Key Highlight. PT Bintan contribution remains intact, given optimized utilization and high alumina price. For value-added products (VAPs), sales volume improved this quarter, constituting 47% of total sales volume compared to 29% a year ago, with improvements of 5% QoQ and 19% YoY. This was backed by three categories of semi-finished product. For the extrusion segment which contributed 12% to group revenue, profit margins were pressured by rising freight costs and a reduced production rate of solar PV modules. The lower production rate was due to the adoption of a more conservative approach by suppliers arising from uncertainties posted by the increase in US Tariff on solar imports.
Forecast. Unchanged.
Outlook. Moderate aluminium price since June’24 and higher trend of alumina prices should be a caution for Press Metal performance in 2HFY24. IAI reported that global aluminium production increased by 3.6% YoY in 2QFY24, primarily driven by China's recovery as Yunnan production improved given improved power availability. However, QoQ growth was modest at 0.9%, with limited production restarts outside of China.

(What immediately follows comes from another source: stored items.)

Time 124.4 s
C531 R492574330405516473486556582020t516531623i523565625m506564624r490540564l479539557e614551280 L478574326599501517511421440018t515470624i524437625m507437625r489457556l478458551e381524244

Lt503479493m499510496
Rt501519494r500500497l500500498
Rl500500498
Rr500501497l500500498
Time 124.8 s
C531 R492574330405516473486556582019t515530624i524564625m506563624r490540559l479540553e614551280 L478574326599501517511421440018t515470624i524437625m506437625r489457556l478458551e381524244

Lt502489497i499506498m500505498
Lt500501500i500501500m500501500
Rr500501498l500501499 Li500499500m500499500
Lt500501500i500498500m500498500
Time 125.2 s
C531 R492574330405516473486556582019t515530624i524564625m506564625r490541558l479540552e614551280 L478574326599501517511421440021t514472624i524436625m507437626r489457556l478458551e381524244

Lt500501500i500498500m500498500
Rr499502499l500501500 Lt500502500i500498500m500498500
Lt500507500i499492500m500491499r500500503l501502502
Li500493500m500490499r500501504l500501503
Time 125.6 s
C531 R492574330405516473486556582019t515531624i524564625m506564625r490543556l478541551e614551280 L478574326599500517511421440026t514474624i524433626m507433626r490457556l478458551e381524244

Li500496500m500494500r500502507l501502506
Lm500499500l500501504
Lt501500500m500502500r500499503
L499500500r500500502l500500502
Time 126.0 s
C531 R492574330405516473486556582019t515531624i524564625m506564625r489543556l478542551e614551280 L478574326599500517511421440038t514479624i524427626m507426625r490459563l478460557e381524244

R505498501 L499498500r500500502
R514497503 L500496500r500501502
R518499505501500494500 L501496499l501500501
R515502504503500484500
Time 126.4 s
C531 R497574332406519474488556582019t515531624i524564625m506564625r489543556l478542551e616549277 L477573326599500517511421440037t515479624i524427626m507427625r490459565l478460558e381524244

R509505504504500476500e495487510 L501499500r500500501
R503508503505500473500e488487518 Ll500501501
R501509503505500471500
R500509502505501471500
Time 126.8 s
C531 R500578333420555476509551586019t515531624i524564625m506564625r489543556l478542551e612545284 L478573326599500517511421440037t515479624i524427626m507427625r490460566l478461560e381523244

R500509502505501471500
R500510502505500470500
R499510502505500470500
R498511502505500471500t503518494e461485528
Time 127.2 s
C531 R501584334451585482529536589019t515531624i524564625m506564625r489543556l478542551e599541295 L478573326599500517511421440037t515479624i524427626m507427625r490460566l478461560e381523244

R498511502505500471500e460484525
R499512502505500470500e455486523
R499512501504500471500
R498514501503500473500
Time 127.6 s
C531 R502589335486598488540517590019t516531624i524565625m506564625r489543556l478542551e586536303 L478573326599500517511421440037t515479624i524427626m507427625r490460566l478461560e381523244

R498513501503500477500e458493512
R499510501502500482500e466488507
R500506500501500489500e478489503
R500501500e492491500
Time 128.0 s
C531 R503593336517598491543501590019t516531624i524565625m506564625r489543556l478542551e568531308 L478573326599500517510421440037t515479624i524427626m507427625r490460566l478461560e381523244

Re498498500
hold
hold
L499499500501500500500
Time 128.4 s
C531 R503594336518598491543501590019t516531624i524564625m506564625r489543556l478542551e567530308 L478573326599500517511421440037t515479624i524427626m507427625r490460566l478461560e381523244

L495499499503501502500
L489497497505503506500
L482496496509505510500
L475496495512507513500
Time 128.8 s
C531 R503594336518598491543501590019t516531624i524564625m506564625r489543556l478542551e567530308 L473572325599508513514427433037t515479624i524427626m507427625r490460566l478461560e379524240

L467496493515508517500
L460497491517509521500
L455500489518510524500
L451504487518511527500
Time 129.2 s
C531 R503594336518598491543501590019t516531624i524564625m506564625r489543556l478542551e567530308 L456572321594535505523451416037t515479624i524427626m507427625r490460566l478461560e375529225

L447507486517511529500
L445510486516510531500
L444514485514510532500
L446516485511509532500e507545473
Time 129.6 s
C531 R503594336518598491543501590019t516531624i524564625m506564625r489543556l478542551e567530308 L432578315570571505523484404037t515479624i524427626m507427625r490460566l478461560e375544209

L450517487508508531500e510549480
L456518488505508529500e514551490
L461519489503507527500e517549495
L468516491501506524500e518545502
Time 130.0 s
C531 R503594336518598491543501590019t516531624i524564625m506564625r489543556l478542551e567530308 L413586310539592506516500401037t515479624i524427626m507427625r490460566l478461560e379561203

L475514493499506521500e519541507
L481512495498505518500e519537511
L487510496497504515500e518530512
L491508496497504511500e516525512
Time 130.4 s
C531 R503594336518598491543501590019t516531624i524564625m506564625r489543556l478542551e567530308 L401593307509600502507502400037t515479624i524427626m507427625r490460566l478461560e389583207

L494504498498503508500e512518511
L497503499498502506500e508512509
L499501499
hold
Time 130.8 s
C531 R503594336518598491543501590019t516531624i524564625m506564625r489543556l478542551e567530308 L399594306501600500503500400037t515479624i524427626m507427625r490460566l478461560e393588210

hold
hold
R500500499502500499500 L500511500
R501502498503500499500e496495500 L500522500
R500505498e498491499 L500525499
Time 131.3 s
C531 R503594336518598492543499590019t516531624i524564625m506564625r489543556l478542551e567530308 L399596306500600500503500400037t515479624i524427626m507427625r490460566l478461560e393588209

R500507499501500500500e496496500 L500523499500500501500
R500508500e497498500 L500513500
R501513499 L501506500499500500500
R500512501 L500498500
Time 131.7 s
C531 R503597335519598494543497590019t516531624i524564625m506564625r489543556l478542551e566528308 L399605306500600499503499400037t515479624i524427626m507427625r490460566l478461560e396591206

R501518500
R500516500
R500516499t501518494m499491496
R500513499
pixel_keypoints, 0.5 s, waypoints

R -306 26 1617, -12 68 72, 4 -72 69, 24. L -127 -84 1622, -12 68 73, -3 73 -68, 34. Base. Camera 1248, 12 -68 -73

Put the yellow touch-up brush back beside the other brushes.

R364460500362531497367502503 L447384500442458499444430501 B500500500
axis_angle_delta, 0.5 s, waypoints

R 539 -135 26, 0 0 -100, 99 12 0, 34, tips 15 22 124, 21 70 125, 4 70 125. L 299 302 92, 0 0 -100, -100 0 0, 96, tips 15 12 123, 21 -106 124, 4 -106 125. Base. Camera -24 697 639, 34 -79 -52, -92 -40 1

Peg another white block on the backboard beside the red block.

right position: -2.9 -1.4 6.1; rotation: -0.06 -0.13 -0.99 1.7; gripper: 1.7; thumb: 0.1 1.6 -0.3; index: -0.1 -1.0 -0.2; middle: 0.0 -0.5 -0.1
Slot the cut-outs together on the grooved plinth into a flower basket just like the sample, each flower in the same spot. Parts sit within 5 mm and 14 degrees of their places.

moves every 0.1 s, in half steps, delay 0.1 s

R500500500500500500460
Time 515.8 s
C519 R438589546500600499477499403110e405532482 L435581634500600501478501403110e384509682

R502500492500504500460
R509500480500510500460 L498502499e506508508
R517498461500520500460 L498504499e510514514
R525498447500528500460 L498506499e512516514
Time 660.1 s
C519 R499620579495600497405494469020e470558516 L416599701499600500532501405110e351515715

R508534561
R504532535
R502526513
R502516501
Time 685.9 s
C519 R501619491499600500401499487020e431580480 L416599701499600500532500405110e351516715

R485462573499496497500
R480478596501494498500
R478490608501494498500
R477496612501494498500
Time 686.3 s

We expect aluminium price to remain elevated as production outside of China is resuming slowly and the expected US Fed rate cuts in 2H24 should help support prices following the demand recovery. Overall, the growing adoption of electric vehicles (EVs) and increased use of aluminium in various industries are expected to gradually boost global aluminium demand. We forecast aluminium spot prices to be USD2,550-USD2,650 per tonne for FY24-FY26F.